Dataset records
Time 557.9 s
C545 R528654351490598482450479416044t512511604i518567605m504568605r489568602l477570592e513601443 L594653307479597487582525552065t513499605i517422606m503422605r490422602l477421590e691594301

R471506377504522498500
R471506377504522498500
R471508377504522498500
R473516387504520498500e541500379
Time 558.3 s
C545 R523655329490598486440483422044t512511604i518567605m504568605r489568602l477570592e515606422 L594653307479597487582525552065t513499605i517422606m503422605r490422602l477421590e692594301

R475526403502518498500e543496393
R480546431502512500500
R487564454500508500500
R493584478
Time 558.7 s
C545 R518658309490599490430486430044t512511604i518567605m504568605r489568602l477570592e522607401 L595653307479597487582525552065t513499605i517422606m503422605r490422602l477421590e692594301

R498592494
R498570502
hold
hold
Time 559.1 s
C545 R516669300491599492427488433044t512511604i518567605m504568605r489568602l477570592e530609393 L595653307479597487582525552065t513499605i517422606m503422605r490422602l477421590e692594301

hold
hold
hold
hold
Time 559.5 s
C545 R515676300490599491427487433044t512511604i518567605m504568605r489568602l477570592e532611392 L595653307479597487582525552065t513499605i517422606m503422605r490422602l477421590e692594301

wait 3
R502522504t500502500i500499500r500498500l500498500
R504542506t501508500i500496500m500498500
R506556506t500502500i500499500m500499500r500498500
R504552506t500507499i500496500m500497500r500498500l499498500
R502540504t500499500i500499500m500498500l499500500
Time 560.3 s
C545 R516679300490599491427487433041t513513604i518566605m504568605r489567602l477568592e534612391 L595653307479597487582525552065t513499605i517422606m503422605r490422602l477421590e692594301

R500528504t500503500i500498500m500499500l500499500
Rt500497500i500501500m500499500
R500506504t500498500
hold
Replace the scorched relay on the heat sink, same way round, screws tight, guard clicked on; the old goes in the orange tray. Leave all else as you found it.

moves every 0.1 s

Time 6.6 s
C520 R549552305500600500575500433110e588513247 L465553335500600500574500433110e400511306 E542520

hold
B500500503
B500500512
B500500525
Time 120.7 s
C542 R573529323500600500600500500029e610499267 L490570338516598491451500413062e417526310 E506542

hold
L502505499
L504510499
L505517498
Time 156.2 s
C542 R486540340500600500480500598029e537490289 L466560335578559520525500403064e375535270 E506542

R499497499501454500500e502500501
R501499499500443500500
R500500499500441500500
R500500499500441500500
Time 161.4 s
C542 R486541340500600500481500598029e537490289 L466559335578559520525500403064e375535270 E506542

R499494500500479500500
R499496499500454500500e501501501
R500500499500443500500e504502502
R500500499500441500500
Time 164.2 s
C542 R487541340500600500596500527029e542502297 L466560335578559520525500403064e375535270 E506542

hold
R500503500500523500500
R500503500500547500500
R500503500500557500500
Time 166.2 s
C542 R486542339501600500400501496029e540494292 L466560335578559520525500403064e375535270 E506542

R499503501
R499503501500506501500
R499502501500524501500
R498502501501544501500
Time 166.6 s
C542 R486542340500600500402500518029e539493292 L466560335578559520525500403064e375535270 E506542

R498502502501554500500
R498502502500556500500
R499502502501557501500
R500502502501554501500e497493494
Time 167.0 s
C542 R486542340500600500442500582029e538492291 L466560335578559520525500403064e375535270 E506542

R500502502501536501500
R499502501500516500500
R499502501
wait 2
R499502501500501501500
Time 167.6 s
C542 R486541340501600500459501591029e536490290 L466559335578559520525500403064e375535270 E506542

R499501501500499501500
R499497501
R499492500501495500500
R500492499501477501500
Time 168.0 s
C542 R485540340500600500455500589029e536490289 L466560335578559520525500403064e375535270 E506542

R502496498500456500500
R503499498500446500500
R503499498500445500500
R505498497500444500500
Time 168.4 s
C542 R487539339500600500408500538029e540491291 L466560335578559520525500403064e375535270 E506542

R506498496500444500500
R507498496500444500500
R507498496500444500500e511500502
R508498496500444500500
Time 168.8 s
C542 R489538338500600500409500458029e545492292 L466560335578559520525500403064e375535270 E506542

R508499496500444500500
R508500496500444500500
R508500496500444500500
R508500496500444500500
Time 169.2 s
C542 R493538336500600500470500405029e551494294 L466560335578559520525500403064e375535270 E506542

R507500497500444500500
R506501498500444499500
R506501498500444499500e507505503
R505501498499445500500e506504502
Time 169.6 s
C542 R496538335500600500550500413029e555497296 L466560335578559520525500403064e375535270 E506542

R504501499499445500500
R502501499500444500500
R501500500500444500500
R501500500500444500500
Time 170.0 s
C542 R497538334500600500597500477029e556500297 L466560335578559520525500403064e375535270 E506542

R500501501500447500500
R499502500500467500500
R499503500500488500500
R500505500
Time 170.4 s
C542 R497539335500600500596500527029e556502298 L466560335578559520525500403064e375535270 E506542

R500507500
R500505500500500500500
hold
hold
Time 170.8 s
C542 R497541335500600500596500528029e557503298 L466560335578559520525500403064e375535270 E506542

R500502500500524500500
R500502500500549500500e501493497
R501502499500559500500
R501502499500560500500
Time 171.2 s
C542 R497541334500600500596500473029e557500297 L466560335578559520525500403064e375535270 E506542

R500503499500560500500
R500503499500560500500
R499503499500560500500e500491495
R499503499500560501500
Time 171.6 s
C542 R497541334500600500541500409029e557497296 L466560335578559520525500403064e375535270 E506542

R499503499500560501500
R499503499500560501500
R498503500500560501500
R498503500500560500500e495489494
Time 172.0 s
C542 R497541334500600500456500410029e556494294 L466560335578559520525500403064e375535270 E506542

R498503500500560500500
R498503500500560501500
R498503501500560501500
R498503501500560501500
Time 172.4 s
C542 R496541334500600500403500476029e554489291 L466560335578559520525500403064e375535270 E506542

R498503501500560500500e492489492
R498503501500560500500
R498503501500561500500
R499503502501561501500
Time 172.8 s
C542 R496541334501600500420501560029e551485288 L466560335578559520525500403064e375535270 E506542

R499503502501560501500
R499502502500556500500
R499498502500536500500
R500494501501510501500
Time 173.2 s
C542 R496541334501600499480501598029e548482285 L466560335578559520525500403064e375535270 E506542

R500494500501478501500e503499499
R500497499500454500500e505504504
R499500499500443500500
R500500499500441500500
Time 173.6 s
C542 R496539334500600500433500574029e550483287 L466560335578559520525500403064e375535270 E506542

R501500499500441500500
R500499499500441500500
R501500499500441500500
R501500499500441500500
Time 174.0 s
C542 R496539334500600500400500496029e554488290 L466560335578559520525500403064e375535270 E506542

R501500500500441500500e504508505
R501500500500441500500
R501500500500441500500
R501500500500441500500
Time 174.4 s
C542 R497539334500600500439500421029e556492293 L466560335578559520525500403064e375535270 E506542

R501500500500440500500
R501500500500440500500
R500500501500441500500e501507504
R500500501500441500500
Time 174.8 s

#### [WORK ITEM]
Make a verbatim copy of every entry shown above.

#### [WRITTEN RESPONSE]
Time 557.9 s
C545 R528654351490598482450479416044t512511604i518567605m504568605r489568602l477570592e513601443 L594653307479597487582525552065t513499605i517422606m503422605r490422602l477421590e691594301

R471506377504522498500
R471506377504522498500
R471508377504522498500
R473516387504520498500e541500379
Time 558.3 s
C545 R523655329490598486440483422044t512511604i518567605m504568605r489568602l477570592e515606422 L594653307479597487582525552065t513499605i517422606m503422605r490422602l477421590e692594301

R475526403502518498500e543496393
R480546431502512500500
R487564454500508500500
R493584478
Time 558.7 s
C545 R518658309490599490430486430044t512511604i518567605m504568605r489568602l477570592e522607401 L595653307479597487582525552065t513499605i517422606m503422605r490422602l477421590e692594301

R498592494
R498570502
hold
hold
Time 559.1 s
C545 R516669300491599492427488433044t512511604i518567605m504568605r489568602l477570592e530609393 L595653307479597487582525552065t513499605i517422606m503422605r490422602l477421590e692594301

hold
hold
hold
hold
Time 559.5 s
C545 R515676300490599491427487433044t512511604i518567605m504568605r489568602l477570592e532611392 L595653307479597487582525552065t513499605i517422606m503422605r490422602l477421590e692594301

wait 3
R502522504t500502500i500499500r500498500l500498500
R504542506t501508500i500496500m500498500
R506556506t500502500i500499500m500499500r500498500
R504552506t500507499i500496500m500497500r500498500l499498500
R502540504t500499500i500499500m500498500l499500500
Time 560.3 s
C545 R516679300490599491427487433041t513513604i518566605m504568605r489567602l477568592e534612391 L595653307479597487582525552065t513499605i517422606m503422605r490422602l477421590e692594301

R500528504t500503500i500498500m500499500l500499500
Rt500497500i500501500m500499500
R500506504t500498500
hold
Replace the scorched relay on the heat sink, same way round, screws tight, guard clicked on; the old goes in the orange tray. Leave all else as you found it.

moves every 0.1 s

Time 6.6 s
C520 R549552305500600500575500433110e588513247 L465553335500600500574500433110e400511306 E542520

hold
B500500503
B500500512
B500500525
Time 120.7 s
C542 R573529323500600500600500500029e610499267 L490570338516598491451500413062e417526310 E506542

hold
L502505499
L504510499
L505517498
Time 156.2 s
C542 R486540340500600500480500598029e537490289 L466560335578559520525500403064e375535270 E506542

R499497499501454500500e502500501
R501499499500443500500
R500500499500441500500
R500500499500441500500
Time 161.4 s
C542 R486541340500600500481500598029e537490289 L466559335578559520525500403064e375535270 E506542

R499494500500479500500
R499496499500454500500e501501501
R500500499500443500500e504502502
R500500499500441500500
Time 164.2 s
C542 R487541340500600500596500527029e542502297 L466560335578559520525500403064e375535270 E506542

hold
R500503500500523500500
R500503500500547500500
R500503500500557500500
Time 166.2 s
C542 R486542339501600500400501496029e540494292 L466560335578559520525500403064e375535270 E506542

R499503501
R499503501500506501500
R499502501500524501500
R498502501501544501500
Time 166.6 s
C542 R486542340500600500402500518029e539493292 L466560335578559520525500403064e375535270 E506542

R498502502501554500500
R498502502500556500500
R499502502501557501500
R500502502501554501500e497493494
Time 167.0 s
C542 R486542340500600500442500582029e538492291 L466560335578559520525500403064e375535270 E506542

R500502502501536501500
R499502501500516500500
R499502501
wait 2
R499502501500501501500
Time 167.6 s
C542 R486541340501600500459501591029e536490290 L466559335578559520525500403064e375535270 E506542

R499501501500499501500
R499497501
R499492500501495500500
R500492499501477501500
Time 168.0 s
C542 R485540340500600500455500589029e536490289 L466560335578559520525500403064e375535270 E506542

R502496498500456500500
R503499498500446500500
R503499498500445500500
R505498497500444500500
Time 168.4 s
C542 R487539339500600500408500538029e540491291 L466560335578559520525500403064e375535270 E506542

R506498496500444500500
R507498496500444500500
R507498496500444500500e511500502
R508498496500444500500
Time 168.8 s
C542 R489538338500600500409500458029e545492292 L466560335578559520525500403064e375535270 E506542

R508499496500444500500
R508500496500444500500
R508500496500444500500
R508500496500444500500
Time 169.2 s
C542 R493538336500600500470500405029e551494294 L466560335578559520525500403064e375535270 E506542

R507500497500444500500
R506501498500444499500
R506501498500444499500e507505503
R505501498499445500500e506504502
Time 169.6 s
C542 R496538335500600500550500413029e555497296 L466560335578559520525500403064e375535270 E506542

R504501499499445500500
R502501499500444500500
R501500500500444500500
R501500500500444500500
Time 170.0 s
C542 R497538334500600500597500477029e556500297 L466560335578559520525500403064e375535270 E506542

R500501501500447500500
R499502500500467500500
R499503500500488500500
R500505500
Time 170.4 s
C542 R497539335500600500596500527029e556502298 L466560335578559520525500403064e375535270 E506542

R500507500
R500505500500500500500
hold
hold
Time 170.8 s
C542 R497541335500600500596500528029e557503298 L466560335578559520525500403064e375535270 E506542

R500502500500524500500
R500502500500549500500e501493497
R501502499500559500500
R501502499500560500500
Time 171.2 s
C542 R497541334500600500596500473029e557500297 L466560335578559520525500403064e375535270 E506542

R500503499500560500500
R500503499500560500500
R499503499500560500500e500491495
R499503499500560501500
Time 171.6 s
C542 R497541334500600500541500409029e557497296 L466560335578559520525500403064e375535270 E506542

R499503499500560501500
R499503499500560501500
R498503500500560501500
R498503500500560500500e495489494
Time 172.0 s
C542 R497541334500600500456500410029e556494294 L466560335578559520525500403064e375535270 E506542

R498503500500560500500
R498503500500560501500
R498503501500560501500
R498503501500560501500
Time 172.4 s
C542 R496541334500600500403500476029e554489291 L466560335578559520525500403064e375535270 E506542

R498503501500560500500e492489492
R498503501500560500500
R498503501500561500500
R499503502501561501500
Time 172.8 s
C542 R496541334501600500420501560029e551485288 L466560335578559520525500403064e375535270 E506542

R499503502501560501500
R499502502500556500500
R499498502500536500500
R500494501501510501500
Time 173.2 s
C542 R496541334501600499480501598029e548482285 L466560335578559520525500403064e375535270 E506542

R500494500501478501500e503499499
R500497499500454500500e505504504
R499500499500443500500
R500500499500441500500
Time 173.6 s
C542 R496539334500600500433500574029e550483287 L466560335578559520525500403064e375535270 E506542

R501500499500441500500
R500499499500441500500
R501500499500441500500
R501500499500441500500
Time 174.0 s
C542 R496539334500600500400500496029e554488290 L466560335578559520525500403064e375535270 E506542

R501500500500441500500e504508505
R501500500500441500500
R501500500500441500500
R501500500500441500500
Time 174.4 s
C542 R497539334500600500439500421029e556492293 L466560335578559520525500403064e375535270 E506542

R501500500500440500500
R501500500500440500500
R500500501500441500500e501507504
R500500501500441500500
Time 174.8 s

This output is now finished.